Full and quasi-static Maxwell equations

	Faraday’s law	Amperè’s law	Gauß’s law	Gauß’s law for mag.	Material equations
Full	$\nabla \times \vec{E} = - \dot{\vec{B}}$	$\nabla \times \vec{H} = \vec{J} + \dot{\vec{D}}$	$\nabla \vec{D} = \rho_{f}$	$\nabla \vec{B} = 0$	$\vec{J} = \bar{\sigma }\vec{E}$ $\vec{D} = \bar{\varepsilon }\vec{E}$ $\vec{B} = \bar{\mu }\vec{H}$
Quasi-static	$\nabla \times \vec{E} = 0$	$\nabla \times \vec{H} = \vec{J}$	$\nabla \vec{D} = \rho_{f}$	$\nabla \vec{B} = 0$

The vectorial state variables comprise the electric field strength $\vec{E}$ , the magnetic field strength $\vec{H}$ , the electric current density $\vec{J}$ , the magnetic induction $\vec{B}$ and the electric displacement current density $\vec{D}$ . The material tensorial parameters are the electrical conductivity $\bar{\sigma }$ , the permittivity $\bar{\varepsilon }$ and the permeability $\bar{\mu }$ . The scalar parameter ρ _fdenotes the free volume charge density

From the definition of the scalar electric potential $\vec{E} = - \nabla \varphi$ (based on the quasi-static law of Faraday) and Ohm’s law $\vec{J} = \bar{\sigma } \cdot \vec{E}$ , one can derive Poisson’s equation (Eq. 5), while the quasi-static law of Ampère allows (under the assumption of a scalar magnetic permeability $\bar{\mu } = \mu$ ) for computing the magnetic field from the electric potential (Eq. 6).

$\nabla \bar{\sigma }\nabla \varphi = - \nabla {\vec{\text{J}}}_{\text{p}}$

(5)

$\nabla \times \vec{B} = - \mu \left( {\bar{\sigma }\nabla \varphi + \vec{J}_{p} } \right).$

(6)

This leads to expressions for the electric potential φ and the magnetic induction $\vec{B}$ at position $\vec{r}$ , arising from N dipoles at positions $\vec{r}_{i} '$ with moments $\vec{d}_{i}$ , in an infinite volume with homogeneous and isotropic conductivity.

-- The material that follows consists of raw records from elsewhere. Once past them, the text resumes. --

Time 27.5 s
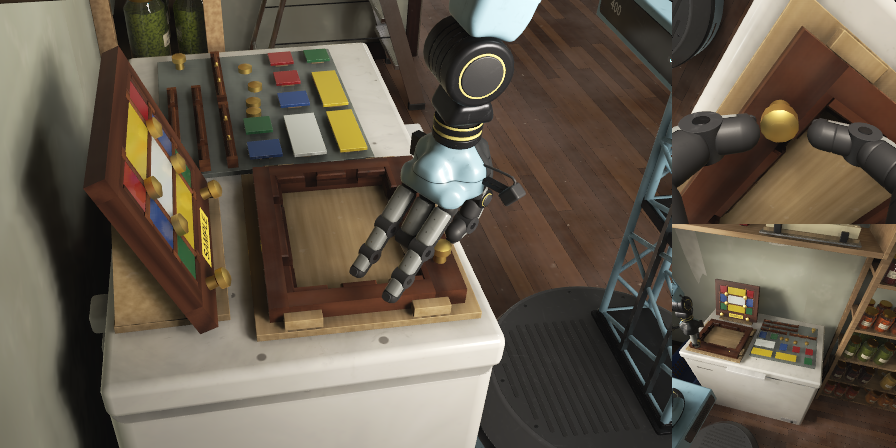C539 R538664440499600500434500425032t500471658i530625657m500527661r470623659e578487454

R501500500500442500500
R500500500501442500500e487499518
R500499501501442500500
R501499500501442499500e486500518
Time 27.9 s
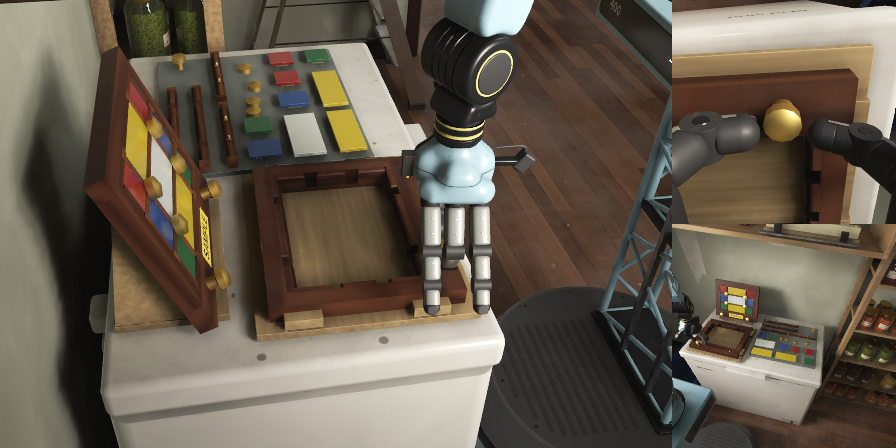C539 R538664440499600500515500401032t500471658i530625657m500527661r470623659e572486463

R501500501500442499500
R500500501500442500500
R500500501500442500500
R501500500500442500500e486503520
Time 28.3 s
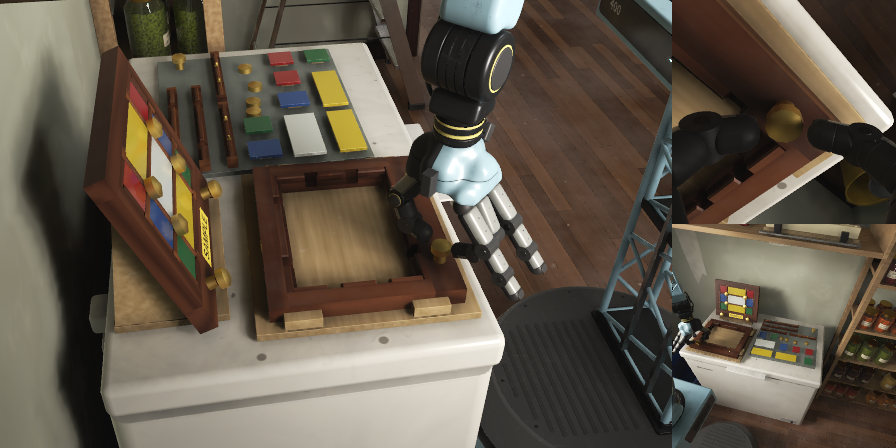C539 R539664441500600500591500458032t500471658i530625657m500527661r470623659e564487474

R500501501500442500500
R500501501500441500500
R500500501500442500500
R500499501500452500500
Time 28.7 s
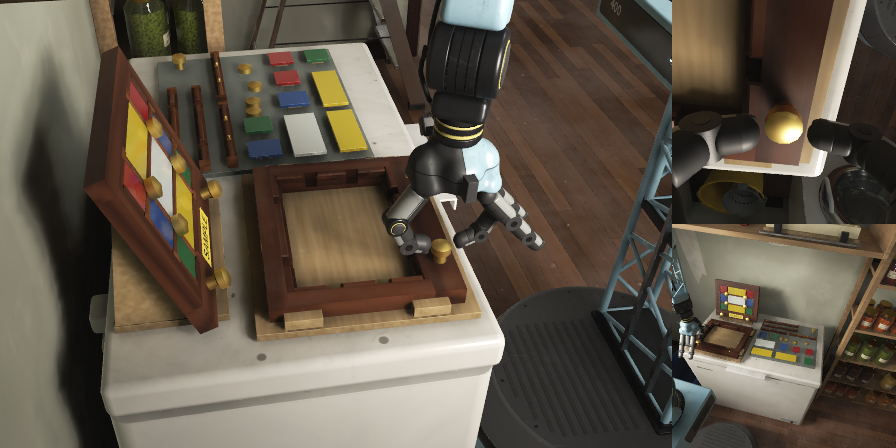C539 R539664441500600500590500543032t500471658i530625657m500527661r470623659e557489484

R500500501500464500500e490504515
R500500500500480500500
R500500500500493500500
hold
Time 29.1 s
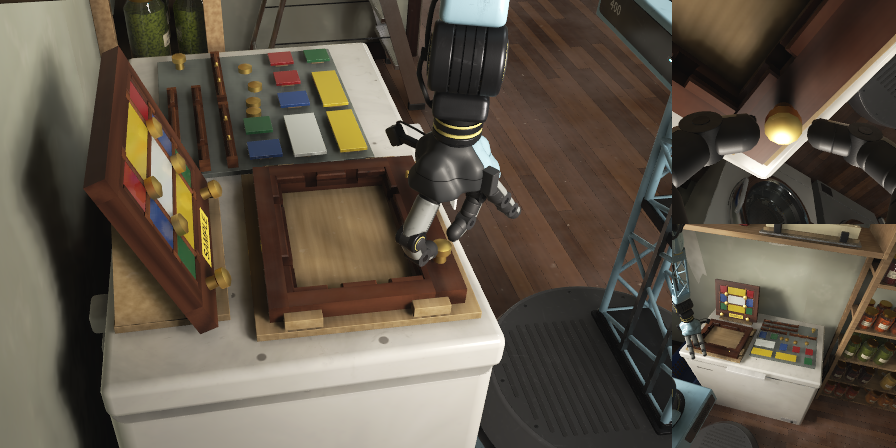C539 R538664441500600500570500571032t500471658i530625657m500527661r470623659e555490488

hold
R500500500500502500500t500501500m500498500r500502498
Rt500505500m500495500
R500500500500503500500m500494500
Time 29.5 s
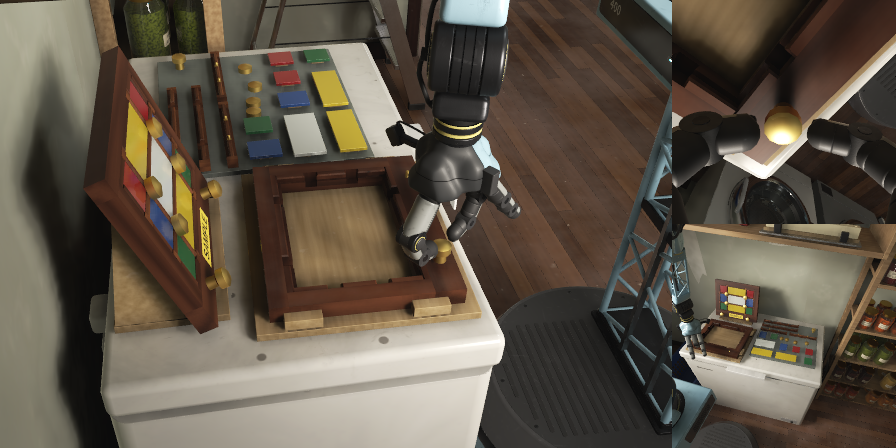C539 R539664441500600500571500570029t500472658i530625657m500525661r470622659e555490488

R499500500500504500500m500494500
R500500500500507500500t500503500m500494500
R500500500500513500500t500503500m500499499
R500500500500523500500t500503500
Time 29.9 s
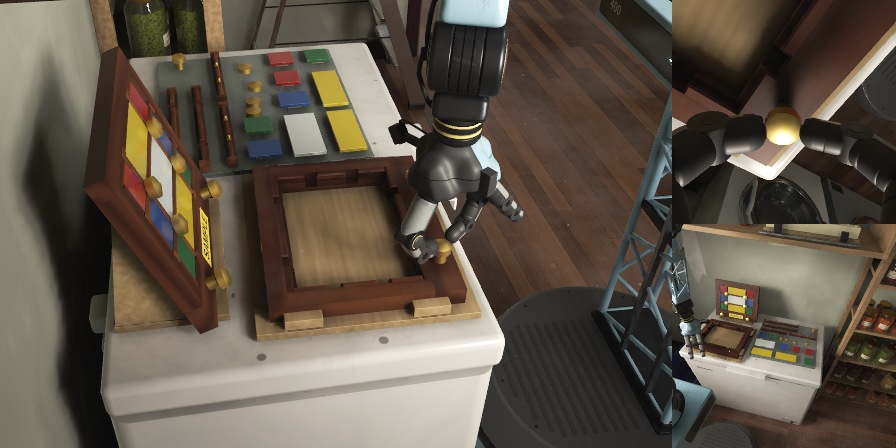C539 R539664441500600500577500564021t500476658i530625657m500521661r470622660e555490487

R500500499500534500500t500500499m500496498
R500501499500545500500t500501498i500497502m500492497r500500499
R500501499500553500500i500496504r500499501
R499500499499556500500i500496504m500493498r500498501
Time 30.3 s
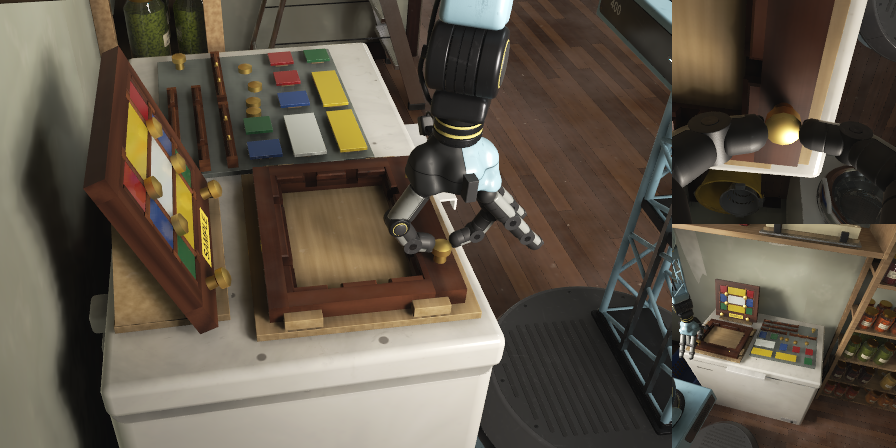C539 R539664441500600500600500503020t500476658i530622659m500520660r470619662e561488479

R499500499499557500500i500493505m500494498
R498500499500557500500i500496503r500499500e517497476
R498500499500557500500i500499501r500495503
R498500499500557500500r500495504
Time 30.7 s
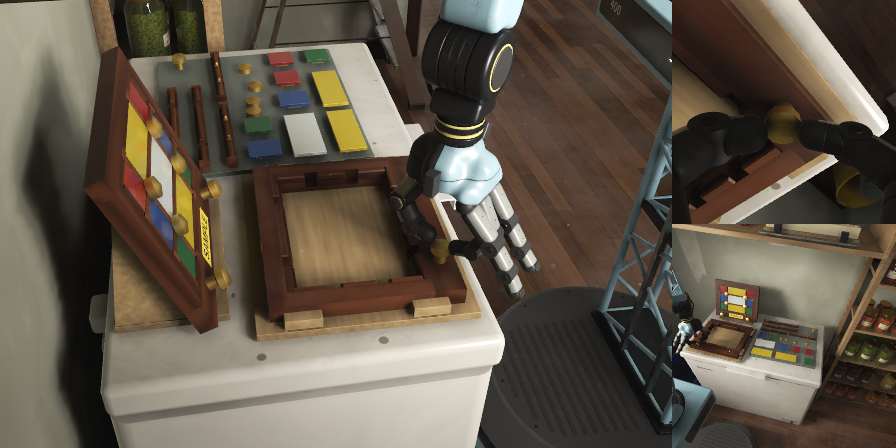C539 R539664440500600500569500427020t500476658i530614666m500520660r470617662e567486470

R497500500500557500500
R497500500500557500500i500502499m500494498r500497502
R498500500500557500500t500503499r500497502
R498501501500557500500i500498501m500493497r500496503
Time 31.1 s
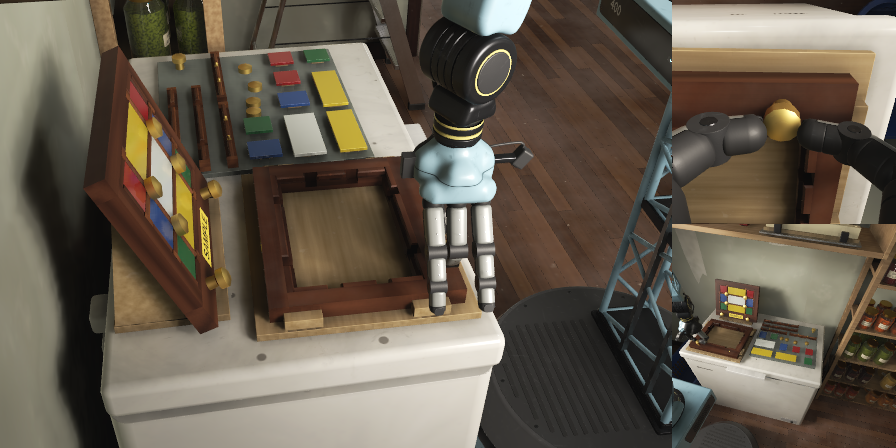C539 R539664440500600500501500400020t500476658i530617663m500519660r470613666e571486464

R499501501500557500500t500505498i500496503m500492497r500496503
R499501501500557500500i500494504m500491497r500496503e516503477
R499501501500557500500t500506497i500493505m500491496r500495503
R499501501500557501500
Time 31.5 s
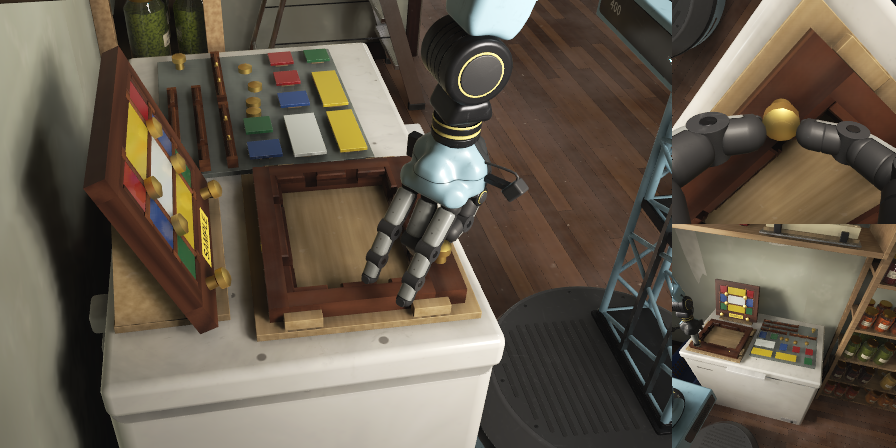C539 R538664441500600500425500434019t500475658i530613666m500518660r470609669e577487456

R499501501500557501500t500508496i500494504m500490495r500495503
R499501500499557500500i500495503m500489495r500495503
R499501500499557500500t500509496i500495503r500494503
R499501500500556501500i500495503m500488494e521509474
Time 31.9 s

$\vec{B}_{\infty } (\vec{r}) = \frac{\mu }{4\pi }\sum\limits_{i = 1}^{N} {\vec{d}_{i} \times \frac{{(\vec{r} - \vec{r}_{i} ')}}{{|\vec{r} - \vec{r}_{i} '|^{3} }}} \quad \varphi_{\infty } (\vec{r}) = \frac{1}{4\pi \sigma }\sum\limits_{i = 1}^{N} {\vec{d}_{i} } \frac{{(\vec{r} - \vec{r}_{i} ')}}{{|\vec{r} - \vec{r}_{i} '|^{3} }}$

(7)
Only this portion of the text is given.